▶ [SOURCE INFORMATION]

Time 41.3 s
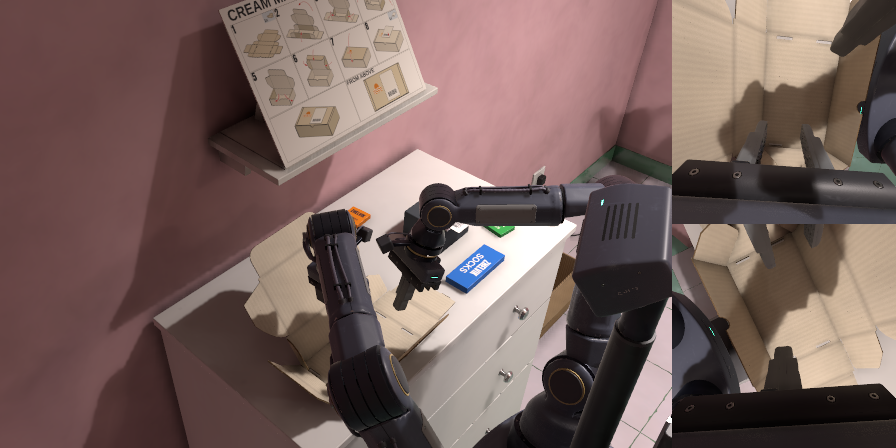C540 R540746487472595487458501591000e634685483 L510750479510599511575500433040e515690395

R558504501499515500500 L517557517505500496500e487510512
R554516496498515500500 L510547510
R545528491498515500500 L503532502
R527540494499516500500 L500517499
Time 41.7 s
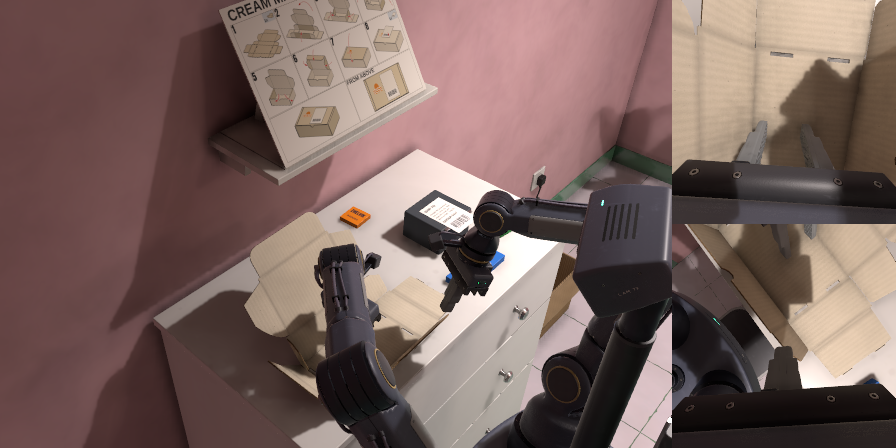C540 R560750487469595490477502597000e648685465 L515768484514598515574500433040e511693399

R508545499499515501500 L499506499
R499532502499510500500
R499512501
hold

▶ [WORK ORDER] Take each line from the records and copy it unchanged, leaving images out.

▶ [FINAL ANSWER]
Time 41.3 s
C540 R540746487472595487458501591000e634685483 L510750479510599511575500433040e515690395

R558504501499515500500 L517557517505500496500e487510512
R554516496498515500500 L510547510
R545528491498515500500 L503532502
R527540494499516500500 L500517499
Time 41.7 s
C540 R560750487469595490477502597000e648685465 L515768484514598515574500433040e511693399

R508545499499515501500 L499506499
R499532502499510500500
R499512501
hold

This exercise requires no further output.